Rédaction Africa Links 24 with João Neves
Published on 2024-03-18 14:27:00
The International Portuguese Language Institute (IILP) and Media Comunicações S.A., owner of Expresso das Ilhas (EI), signed a protocol whose relevance and innovative nature deserve the emphasis that is sought to be conferred here. Through this protocol, EI transfers to IILP, for research purposes, by itself or by third parties, the digital collection of all editions of the newspaper already published, numbering well above a thousand.
There are hundreds of editorials, news, articles, and interviews that, in addition to fulfilling the informative role they had at the time of their publication (in many cases, also due to the news voracity of the times), now add, regardless of their time, another equally important purpose.
In this newspaper, we have already referred to the importance of databases and corpora for automatic text processing, natural language processing, and the importance of strengthening those that feed generative artificial intelligence computational resources in the Portuguese language, structuring language models, studies in the area of linguistic variation, among other possibilities.
And this is precisely one of the faculties that this transfer configures – the creation of a database that stores and enables access to a wide variety of information and the performance of a similarly significant set of operations associated with different areas of study and research, which is, in fact, the only purpose for which the journalistic corpus of Cape Verde (as it has been designated) may be used.
This is reflected in the protocol which, without compromising the integrity of the texts (which is ensured), allows for the tokenization of the corpus, that is, categorization based on which computational processing analyzes language, organizing it into sequences (strings), according to the unit of measure determined for a specific information search, whether at the level of word segmentation, phrases, punctuation, frequencies, etc.
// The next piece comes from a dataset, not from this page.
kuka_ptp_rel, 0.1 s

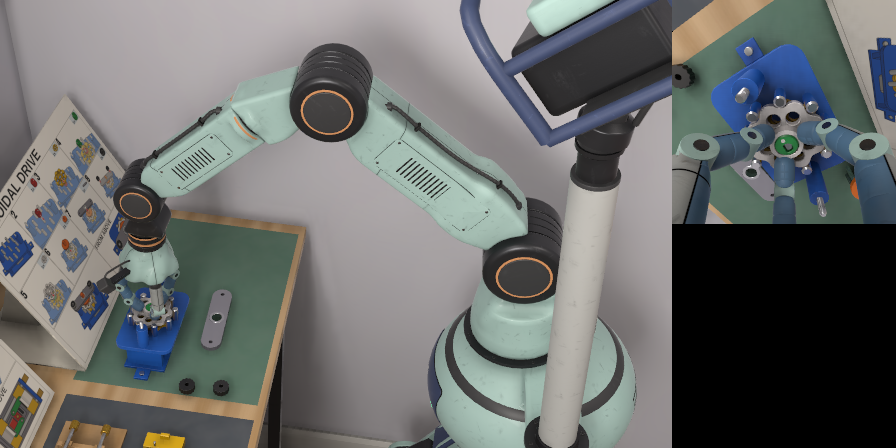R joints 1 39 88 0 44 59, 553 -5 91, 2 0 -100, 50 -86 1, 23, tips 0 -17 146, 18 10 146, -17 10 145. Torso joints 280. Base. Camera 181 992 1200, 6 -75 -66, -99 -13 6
Essentially, the key by which the researcher, based on the selected tool in the field of computational linguistics or other, will “read” the texts.
Facilitating and enhancing this research work, EI also agreed that the corpus be made available in its entirety, meaning that the texts can be viewed in full and researchers can open them on their computers with the tool that suits their purpose, without any restrictions.
Therefore, a large collection that can contribute to the development and improvement of language processing models as well as to the better knowledge or recognition of variation patterns.
Without further elaborating on the investigative potential of the corpus, an important point in the protocol assumes clear significance. IILP, as an institution with a vocation for promoting the Portuguese language from a multilateral perspective, which is a result of its organization and statutory provisions, will act as the repository of this collection, responsible for diligently establishing agreements with third parties to provide it free of charge to institutions, universities, science consortia, centers, or other research-related entities.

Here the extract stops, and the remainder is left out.